Harris also had nothing but praise for the breed. Cogswell Weld and Du Haÿs quote a letter Harris wrote to the Farmers' Cabinet newspaper in 1842. In it, he expounds on the positives of Percherons, especially his beloved Diligence.

Percherons, Harris wrote, were far superior to the English draft-horses more commonly used at the time for farm work.

“I have frequently been questioned as to my reasons for selecting this horse for farmers' use in preference to the English draft-horse. My reply has always been, that the draft-horse of England, whenever brought to this country, must prove a failure,” his letter to the newspaper reads. “He wants the go-a-head principle; he cannot move out of a walk, which is saying quite enough of him, without dwelling upon his defects of form, which can only be concealed by loads of fat, and not even then from the eye of the horseman.”

Harris embarked on breeding the Percherons, which produced replicas of the strong farm horses he sought.

“By 1930, there were almost three times as many registered Percherons in the USA as all other draft horse breeds combined,” according to a historical account supplied by Moorestown resident Margo Foster. “Harris’ imported Percherons had had a monumental impact on the farming and hauling businesses nationwide.”

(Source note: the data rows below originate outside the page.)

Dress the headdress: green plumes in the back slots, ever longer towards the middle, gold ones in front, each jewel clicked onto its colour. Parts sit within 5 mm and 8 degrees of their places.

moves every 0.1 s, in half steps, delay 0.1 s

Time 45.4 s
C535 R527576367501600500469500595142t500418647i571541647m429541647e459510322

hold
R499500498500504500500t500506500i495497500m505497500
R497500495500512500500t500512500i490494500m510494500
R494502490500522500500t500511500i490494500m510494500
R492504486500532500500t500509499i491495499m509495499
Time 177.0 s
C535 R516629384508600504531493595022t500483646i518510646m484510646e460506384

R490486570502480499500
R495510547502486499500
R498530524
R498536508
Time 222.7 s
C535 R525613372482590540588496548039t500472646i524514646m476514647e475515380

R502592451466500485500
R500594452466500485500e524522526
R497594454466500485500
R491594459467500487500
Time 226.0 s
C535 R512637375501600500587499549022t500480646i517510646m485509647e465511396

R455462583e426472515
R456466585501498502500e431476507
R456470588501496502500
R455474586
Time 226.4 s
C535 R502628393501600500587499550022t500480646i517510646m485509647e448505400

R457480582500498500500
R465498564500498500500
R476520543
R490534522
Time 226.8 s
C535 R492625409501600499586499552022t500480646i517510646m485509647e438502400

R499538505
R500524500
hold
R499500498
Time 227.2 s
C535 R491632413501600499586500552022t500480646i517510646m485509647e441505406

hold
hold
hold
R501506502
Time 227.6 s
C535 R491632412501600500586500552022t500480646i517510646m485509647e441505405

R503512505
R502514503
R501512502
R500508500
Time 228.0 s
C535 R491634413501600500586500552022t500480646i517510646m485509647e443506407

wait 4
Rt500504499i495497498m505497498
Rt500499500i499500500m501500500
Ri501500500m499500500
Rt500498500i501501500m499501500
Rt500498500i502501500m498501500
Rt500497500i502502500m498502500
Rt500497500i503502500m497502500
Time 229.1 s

Harris gave up farming in 1846 and ill health forced him to break apart the remaining Percherons in 1853. Several, including some of the original imports, went to a friend of Harris’ in New York. 

In addition to appearing in today’s parade as a way to honor Moorestown’s past, the town’s garden club has proposed a pocket park at Main and High streets named Percheron Park. Design plans call for honoring the breed’s place in Moorestown history.